DEMITIDO - Lupi: o ex-ministro será convocado a explicar fraudes
DEMITIDO - Lupi: o ex-ministro será convocado a explicar fraudes (Lula Marques/Agência Brasil)

Desde o início das investigações, Lula demitiu Carlos Lupi do Ministério da Previdência, trocou o comando do INSS e afastou servidores suspeitos de integrar o esquema criminoso. Ele também tem prometido ressarcir aposentados e pensionistas, o que ainda não ocorreu. Enquanto o reembolso não chega, a imagem do presidente derrete. Pesquisa Datafolha mostrou que para 38% dos brasileiros a resposta do governo à crise foi ruim ou péssima.

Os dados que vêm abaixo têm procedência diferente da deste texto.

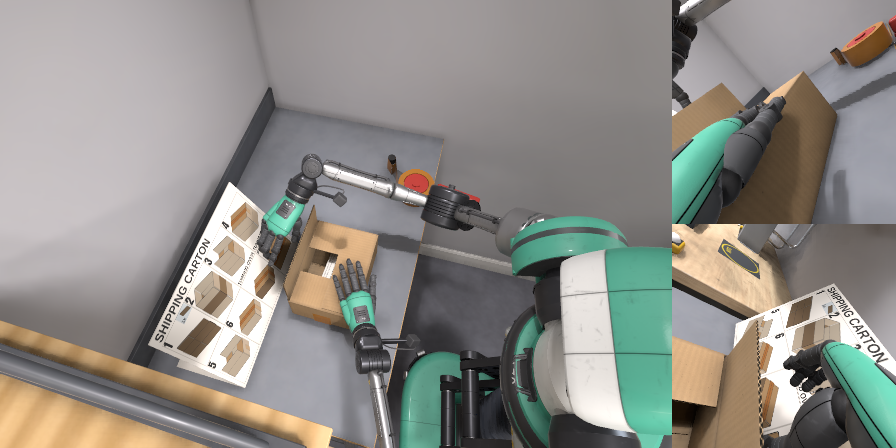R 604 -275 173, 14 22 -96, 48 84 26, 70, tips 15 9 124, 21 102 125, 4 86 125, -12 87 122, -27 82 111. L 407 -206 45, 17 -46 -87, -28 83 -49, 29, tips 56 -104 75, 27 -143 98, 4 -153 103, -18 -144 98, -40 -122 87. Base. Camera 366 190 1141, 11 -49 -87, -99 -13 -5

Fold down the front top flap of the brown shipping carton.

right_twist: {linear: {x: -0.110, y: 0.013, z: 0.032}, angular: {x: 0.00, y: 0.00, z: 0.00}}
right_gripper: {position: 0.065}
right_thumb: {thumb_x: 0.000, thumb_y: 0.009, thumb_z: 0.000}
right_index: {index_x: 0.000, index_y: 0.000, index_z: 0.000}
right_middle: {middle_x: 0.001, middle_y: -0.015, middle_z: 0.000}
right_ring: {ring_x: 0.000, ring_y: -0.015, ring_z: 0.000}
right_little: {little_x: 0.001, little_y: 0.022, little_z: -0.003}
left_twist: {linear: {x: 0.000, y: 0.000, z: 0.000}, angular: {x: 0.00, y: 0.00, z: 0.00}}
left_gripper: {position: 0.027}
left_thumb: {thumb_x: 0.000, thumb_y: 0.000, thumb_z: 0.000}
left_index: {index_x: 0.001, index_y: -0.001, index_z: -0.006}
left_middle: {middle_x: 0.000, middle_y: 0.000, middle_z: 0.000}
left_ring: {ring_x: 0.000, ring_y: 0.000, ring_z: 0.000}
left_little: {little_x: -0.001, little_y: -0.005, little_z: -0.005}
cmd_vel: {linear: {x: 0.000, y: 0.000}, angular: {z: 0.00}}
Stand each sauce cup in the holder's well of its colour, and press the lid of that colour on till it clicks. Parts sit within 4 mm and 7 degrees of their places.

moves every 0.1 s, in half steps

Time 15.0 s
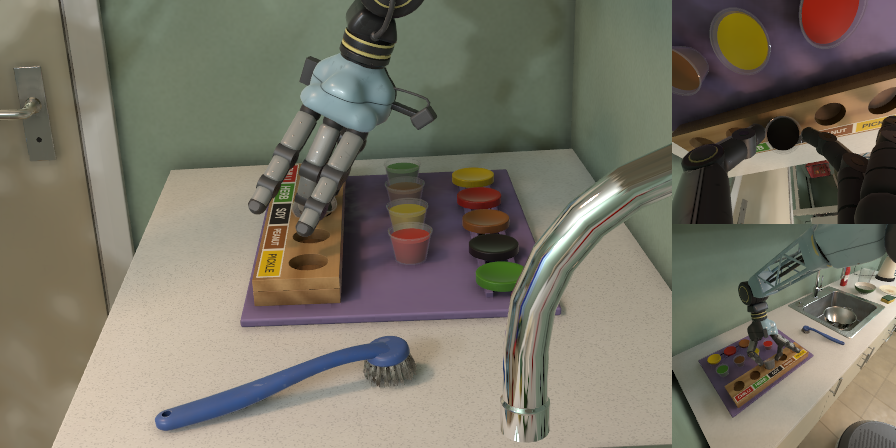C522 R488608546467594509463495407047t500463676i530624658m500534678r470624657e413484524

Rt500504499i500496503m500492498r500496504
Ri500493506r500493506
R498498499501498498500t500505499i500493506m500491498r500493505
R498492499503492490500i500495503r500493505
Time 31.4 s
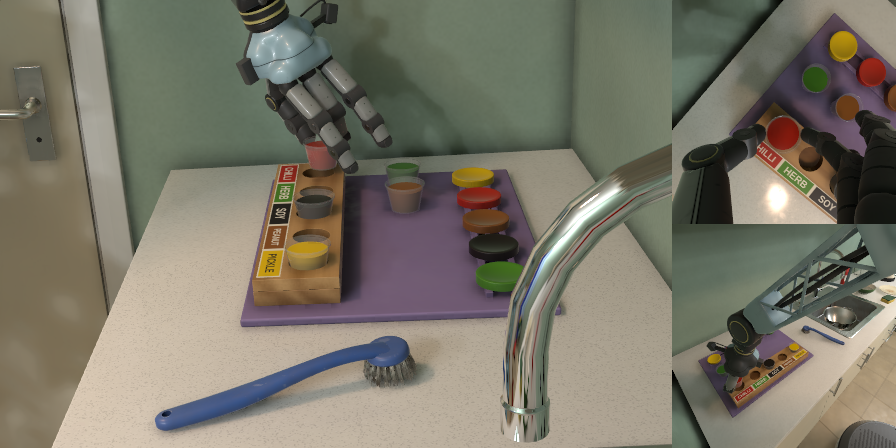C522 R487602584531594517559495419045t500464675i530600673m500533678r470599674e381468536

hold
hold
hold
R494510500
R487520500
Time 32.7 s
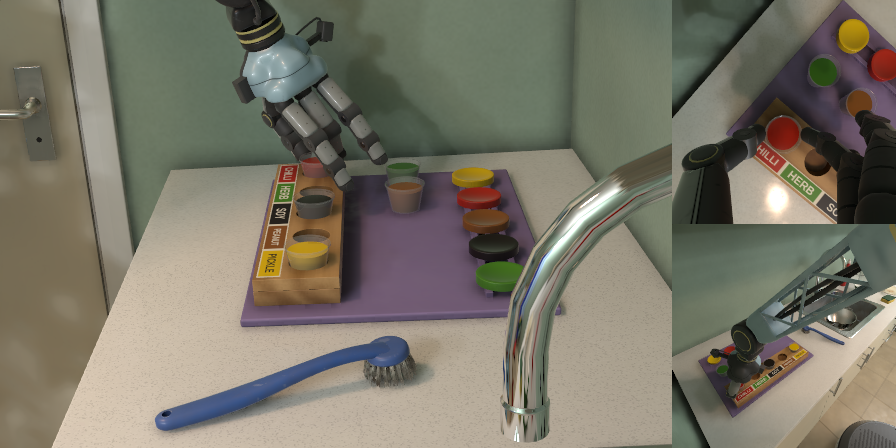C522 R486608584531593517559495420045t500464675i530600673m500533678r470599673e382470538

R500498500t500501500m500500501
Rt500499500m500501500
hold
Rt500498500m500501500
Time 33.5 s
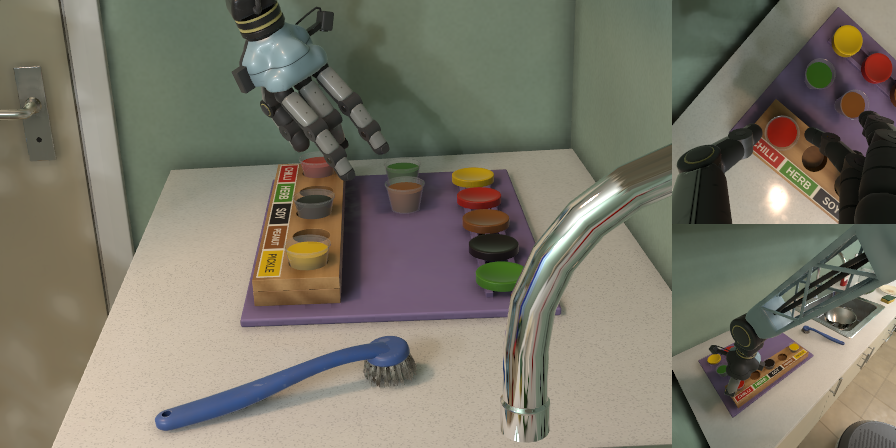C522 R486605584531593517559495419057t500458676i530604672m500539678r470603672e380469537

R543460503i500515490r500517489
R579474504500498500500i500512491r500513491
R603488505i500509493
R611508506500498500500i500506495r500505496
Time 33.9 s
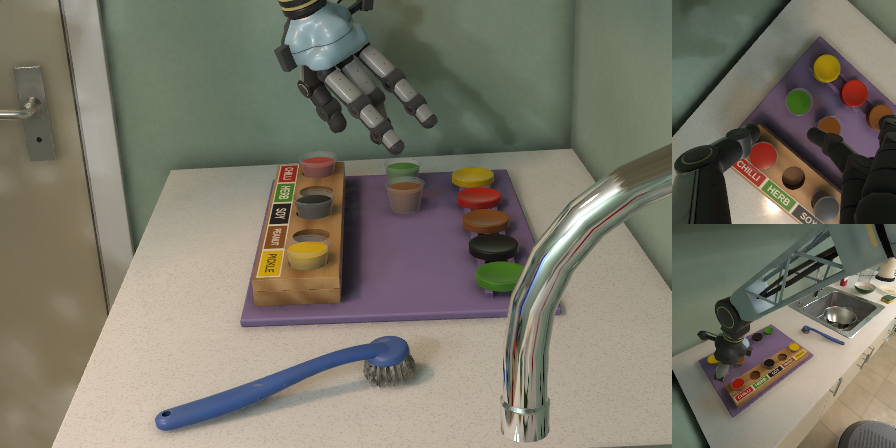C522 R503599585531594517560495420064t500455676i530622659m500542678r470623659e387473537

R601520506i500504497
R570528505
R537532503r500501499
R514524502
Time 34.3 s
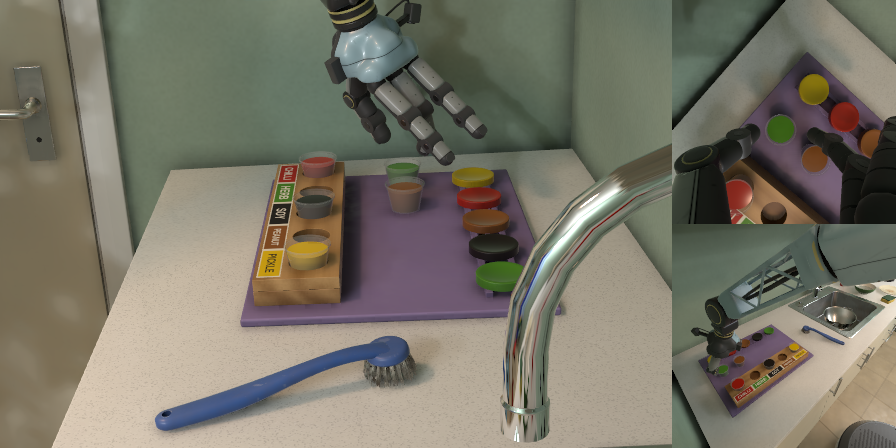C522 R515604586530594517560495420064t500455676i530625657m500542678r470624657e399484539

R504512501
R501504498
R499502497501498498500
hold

Além disso, 50% dos entrevistados acreditam que a gestão petista tem muita responsabilidade pelas fraudes no INSS. No caso de Bolsonaro, esse patamar é só um pouco menor: 41%. De olho na eleição de 2026, um grupo fará de tudo para responsabilizar o outro. O risco é de que, em meio ao tiroteio, o que realmente importa seja deixado de lado: identificar os responsáveis pelo roubo e aprovar medidas que fechem brechas para os desvios. Lesados por criminosos, aposentados e pensionistas não merecem ser prejudicados de novo — agora, por um embate eleitoreiro que interessa apenas aos políticos envolvidos.